Formula : Expression extendFormula[$item[1]]

# extendFormula[$expression] ; expression might be followed by punct Expression...
#   or relop Expression... or arrow Expression or nothing.
extendFormula :
          /^\Z/ { $arg[0];}   # short circuit!
        | punctExpr(s) maybeRHS[$arg[0],map(@$_,@{$item[1]})]
        | relop Expression moreRHS[$arg[0],$item[1],$item[2]]
        | relop /^\Z/    { NewFormula($arg[0],$item[1], Absent()); }
        | { $arg[0]; }

# maybeRHS[$expr,(punct,$expr)*];
#    Could have RELOP Expression (which means the (collected LHS) relation RHS)
#    or done (just collection)
maybeRHS :
          /^\Z/ { NewList(@arg); }
        | relopExpr(s) { NewFormula(NewList(@arg),map(@$_,@{$item[1]})); }
        | { NewList(@arg); }
# --- either line could be followed by (>0)
# For the latter, does a,b,c (<0) mean c<0 or all of them are <0 ????
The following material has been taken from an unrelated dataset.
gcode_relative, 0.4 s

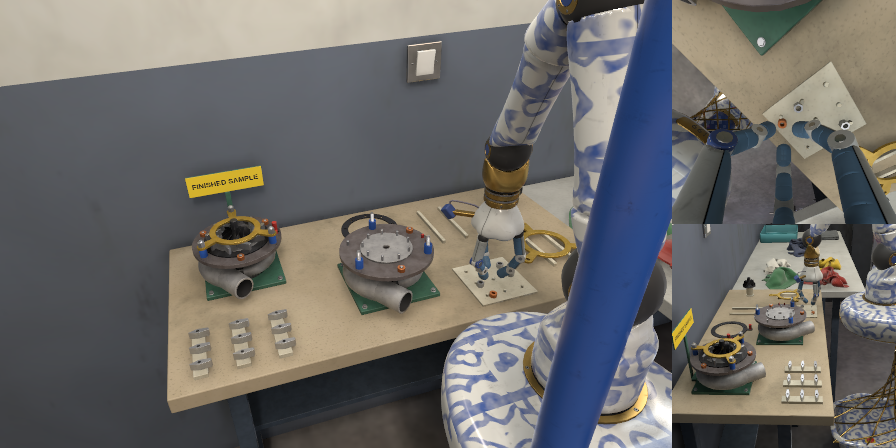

# moreRHS[$expr,$relop,$expr]; Could have more (relop Expression)
# or (punct Expression)*
moreRHS :
          /^\Z/   { NewFormula($arg[0],$arg[1],$arg[2]); } # short circuit!
        | PUNCT Expression maybeColRHS[@arg,$item[1],$item[2]]
        | relopExpr(s?) { NewFormula($arg[0],$arg[1],$arg[2],
                                     map(@$_,@{$item[1]})); }
# --- 1st line could be preceded by (>0) IF it ends up end of formula
# --- 2nd line could be followed by (>0)

# maybeColRHS[$expr,$relop,$expr,(punct, $expr)*];
#    Could be done, get punct (collection) or rel Expression (another formula)
maybeColRHS :
          /^\Z/ { NewFormula($arg[0],$arg[1],NewList(@arg[2..$#arg])); }
        | relop Expression moreRHS[$arg[$#arg],$item[1],$item[2]]
            { NewFormulae(NewFormula($arg[0],$arg[1],
                          NewList(@arg[2..$#arg-2])),$arg[$#arg-1],$item[3]); }
        | PUNCT Expression maybeColRHS[@arg,$item[1],$item[2]]
        | { NewFormula($arg[0],$arg[1],NewList(@arg[2..$#arg])); }
# --- 1st line handles it through more RHS ???
# --- 2nd line could be preceded by (>0) if it ends formula
# --- 3rd line could be followed by (>0)


punctExpr : PUNCT Expression                    { [$item[1],$item[2]]; }

relopExpr : relop Expression                    { [$item[1],$item[2]]; }
          | relop /^\Z/                         { [$item[1], Absent()]; }

metarelopFormula :
            METARELOP Formula                   { [$item[1],$item[2]]; }
          | METARELOP /^\Z/                     { [$item[1], Absent()]; }
#%%%%%%%%%%%%%%%%%%%%%%%%%%%%%%%%%%%%%%%%%%%%%%%%%%%%%%%%%%%%%%%%%%%%%%%%%%%%%%%%
# `Modifier' formula, things like $<0$, that might follow another formula or text.
# Absent() is a placeholder for the missing thing... (?)
# [and also when the LHS is moved away, due to alignment rearrangement]
modifierFormulae : modifierFormula moreFormulae[$item[1]]
modifierFormula : relop Expression moreRHS[Absent(),$item[1],$item[2]]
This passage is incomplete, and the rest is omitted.